Unfortunately, in the U.S., personal investment in gender medicine is often seen as a benefit rather than a liability. James Cantor, a psychologist who testifies in lawsuits over state age restrictions, emphasizes the difference between the expertise of clinicians and that of scientists. The clinician’s expertise “regards applying general principles to the care of an individual patient and the unique features of that case.” The scientist’s expertise “is the reverse, accumulating information about many individual cases and identifying the generalizable principles that may be applied to all cases.” Cantor writes:
In legal matters, the most familiar situation pertains to whether a given clinician correctly employed relevant clinical standards. Often, it is other clinicians who practice in that field who will be best equipped to speak to that question. When it is the clinical standards that are themselves in question, however, it is the experts in the assessment of scientific studies who are the relevant experts.
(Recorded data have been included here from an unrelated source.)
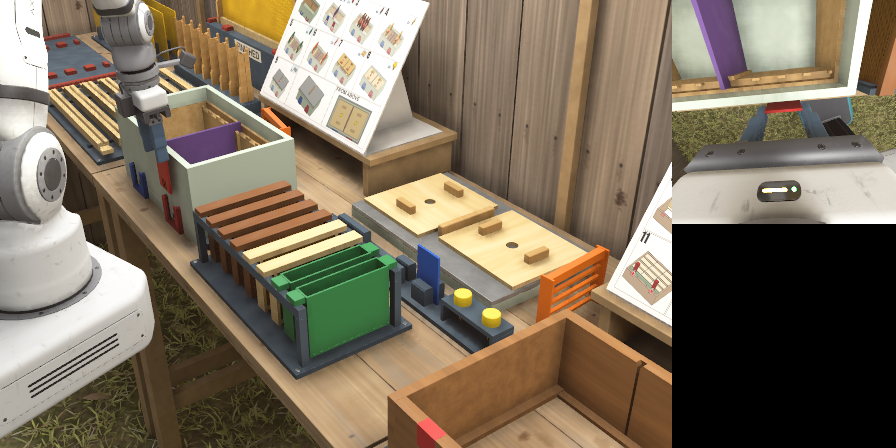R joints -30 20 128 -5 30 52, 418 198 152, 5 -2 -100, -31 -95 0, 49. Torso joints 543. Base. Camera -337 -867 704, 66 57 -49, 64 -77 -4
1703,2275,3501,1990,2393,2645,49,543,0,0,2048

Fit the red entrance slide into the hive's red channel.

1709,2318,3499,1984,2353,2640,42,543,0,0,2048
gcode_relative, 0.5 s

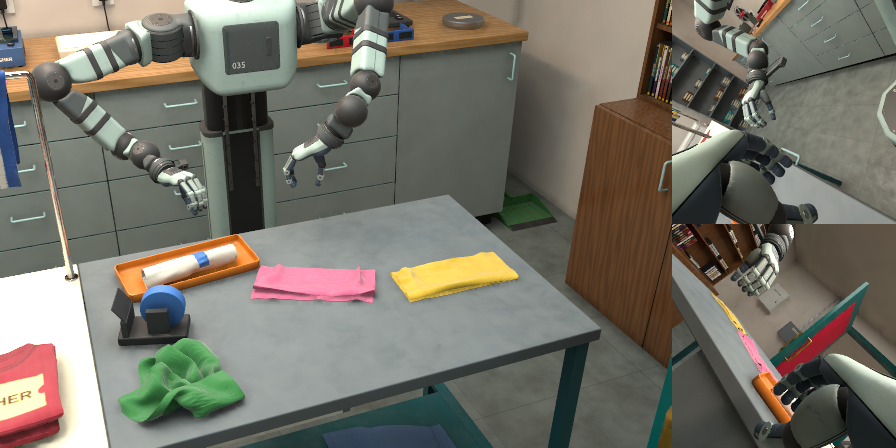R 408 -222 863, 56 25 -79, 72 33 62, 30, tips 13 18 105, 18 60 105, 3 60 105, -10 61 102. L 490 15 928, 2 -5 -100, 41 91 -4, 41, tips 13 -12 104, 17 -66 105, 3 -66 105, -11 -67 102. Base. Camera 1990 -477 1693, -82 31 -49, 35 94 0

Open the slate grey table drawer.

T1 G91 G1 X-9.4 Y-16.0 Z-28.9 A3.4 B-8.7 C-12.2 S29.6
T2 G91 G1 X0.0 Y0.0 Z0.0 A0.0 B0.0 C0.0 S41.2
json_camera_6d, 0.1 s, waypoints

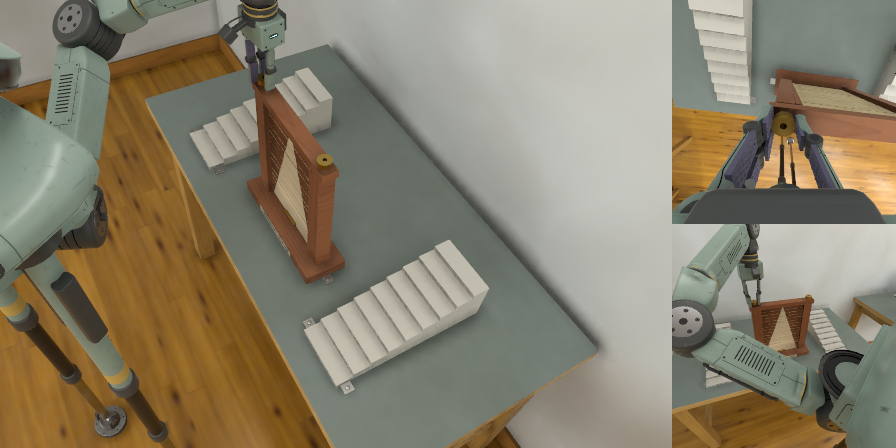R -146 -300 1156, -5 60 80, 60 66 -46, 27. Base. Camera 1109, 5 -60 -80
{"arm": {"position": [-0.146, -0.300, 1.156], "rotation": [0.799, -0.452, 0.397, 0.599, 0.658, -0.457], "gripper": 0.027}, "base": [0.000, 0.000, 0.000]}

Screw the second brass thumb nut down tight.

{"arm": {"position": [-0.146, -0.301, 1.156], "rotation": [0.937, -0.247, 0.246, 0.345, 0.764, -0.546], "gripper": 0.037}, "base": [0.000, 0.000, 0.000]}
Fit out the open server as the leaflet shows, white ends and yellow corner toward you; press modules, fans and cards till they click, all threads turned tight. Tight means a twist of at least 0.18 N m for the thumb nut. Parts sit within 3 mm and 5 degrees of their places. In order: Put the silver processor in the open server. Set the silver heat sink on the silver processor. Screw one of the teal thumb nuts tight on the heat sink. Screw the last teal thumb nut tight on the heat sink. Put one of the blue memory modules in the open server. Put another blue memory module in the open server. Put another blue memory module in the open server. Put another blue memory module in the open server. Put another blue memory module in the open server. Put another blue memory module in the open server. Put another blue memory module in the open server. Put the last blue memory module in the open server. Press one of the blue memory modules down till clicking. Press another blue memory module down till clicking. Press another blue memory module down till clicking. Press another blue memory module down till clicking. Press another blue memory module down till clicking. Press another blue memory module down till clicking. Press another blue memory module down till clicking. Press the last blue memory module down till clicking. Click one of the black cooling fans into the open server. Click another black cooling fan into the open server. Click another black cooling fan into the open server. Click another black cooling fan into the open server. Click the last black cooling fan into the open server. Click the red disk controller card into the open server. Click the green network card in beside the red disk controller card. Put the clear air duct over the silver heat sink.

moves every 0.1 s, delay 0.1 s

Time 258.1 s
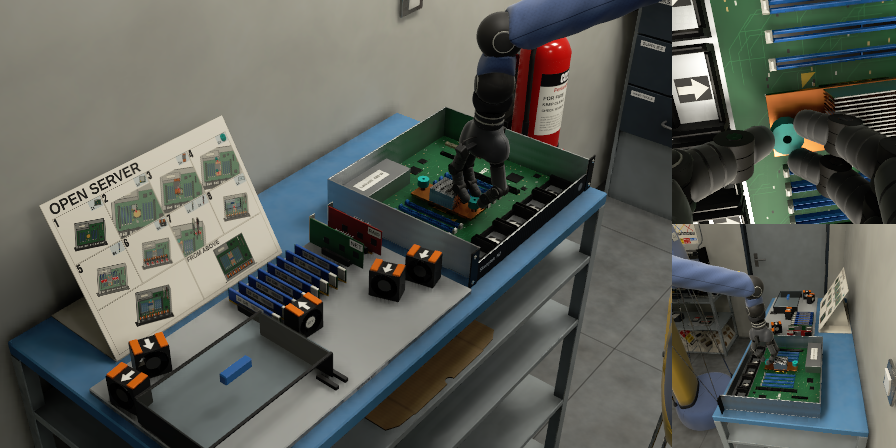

The point is not that clinicians are never able to exercise scientific judgment. It’s that conflicts of interest for involved clinicians need to be acknowledged and taken seriously when “the clinical standards . . . are themselves in question.” Unfortunately, the American propensity for setting policy through the courts makes that task difficult. Judges intuitively believe that gender clinicians are the experts in gender medicine research. The result is a No True Scotsman argument wherein the more personally invested a clinician is (and the more conflict of interest he has as a result), the more credible he appears.
Last year, a federal judge in Alabama dismissed Cantor’s expert analysis of the research, citing, among other things, the fact that Cantor “had never treated a child or adolescent for gender dysphoria” and “had no personal experience monitoring patients receiving transitioning medications.” Turban’s deposition illustrates why this thinking is misguided. It is precisely gender clinicians who often seem to be least familiar, or at any rate least concerned, with subjecting their “expert” views to rigorous scientific scrutiny. It is precisely these clinicians who are most likely to be swimming in confirmation bias, least interested in the scientific method, and, conveniently, least concerned with evidence-based medicine.